Passion: Dan O’Bannon suggests production designers Ron Cobb, Chris Foss and H.R. Giger be hired to design the film. The studio brings in Cobb and Foss, but balks at the idea of bringing in an eccentric Swiss artist in Giger. After O’Bannon shows Ridley Scott some of Giger’s artwork, and explains the artist’s influence on the script, Scott threatens to leave the project if Giger isn’t hired. Fox acquiesces, and the stars for Alien’s legacy are finally aligned.

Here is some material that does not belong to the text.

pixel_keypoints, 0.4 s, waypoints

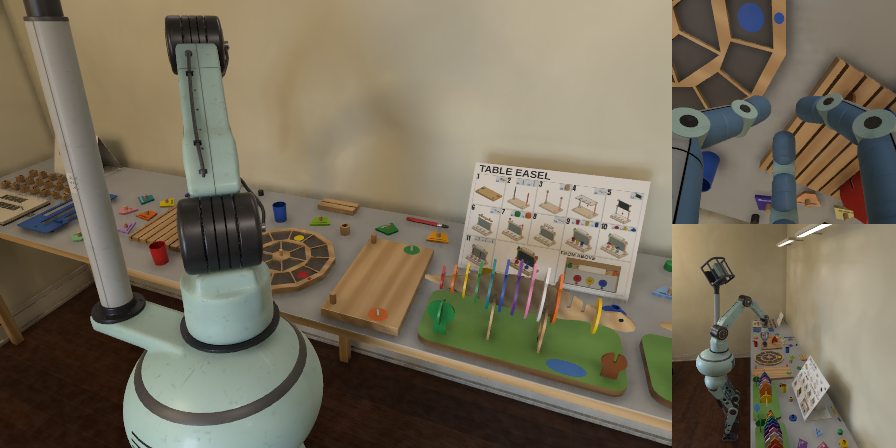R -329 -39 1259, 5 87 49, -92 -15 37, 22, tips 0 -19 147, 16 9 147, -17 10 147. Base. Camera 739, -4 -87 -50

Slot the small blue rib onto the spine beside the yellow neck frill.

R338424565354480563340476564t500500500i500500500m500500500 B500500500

Genius: The score by Jerry Goldsmith (although striped down in the editing room by Scott) is visceral, dark, moody and powerful. The sound design – water dripping, dangling chains rattling like nightmarish wind chimes, voices distorted while transmitted over headsets, as well as the key moments where the absence of sound makes you hold your breath. The female heroine in Sigourney Weaver’s brilliant portrayal of Ripley – an against type female character who isn’t there to run from the monster with her top off. She’s smart, resourceful, and one of cinemas all time great heroes. The pacing. The camera movements. The eggs. The Chestburster. The Facehugger. The mist. The in-camera effects that play out like seamless magic tricks. The Michael Meyers like Alien predator that hides in the shadows, and blends into the architecture of the Nostromo, laying in wait. The decapitated android. Jones the cat. All skillfully pieced together in Ridley Scott’s space noir, sci-fi benchmark, that heightens all your fears, and puts you in the space ship when projected on the big screen.
Alien is one of those movies that you can remember where you were and who you were with when you saw it for the first time. If you had a cat, and it got skittish in the middle of the night, you were afraid to find out why. A shadow on your bedroom wall, or a coat hanging on the back of your bedroom door with the lights off, could be Giger’s Alien. Like Elvis or The Beatles inspiring countless musicians when they appeared on The Ed Sullivan Show for the first time, the influence of this film on screenwriters, production designers, special effects artists, actors, and directors is prolific. It quite simply is a monster. The visual iconography of Alien still terrorizes audiences and grips them in Hitchcock like suspense, with seat jumping payoffs that are as powerful today, as they were in 1979. Alien – The Director’s Cut has some added footage (most notably Ripley discovering a cocooned Dallas and Brett), with some “minor adjustments” made to the existing footage, that does not disrupt Scott’s original pacing. In Space No One Can Hear You Scream—but at the New Beverly, we will hear you at the concession stand.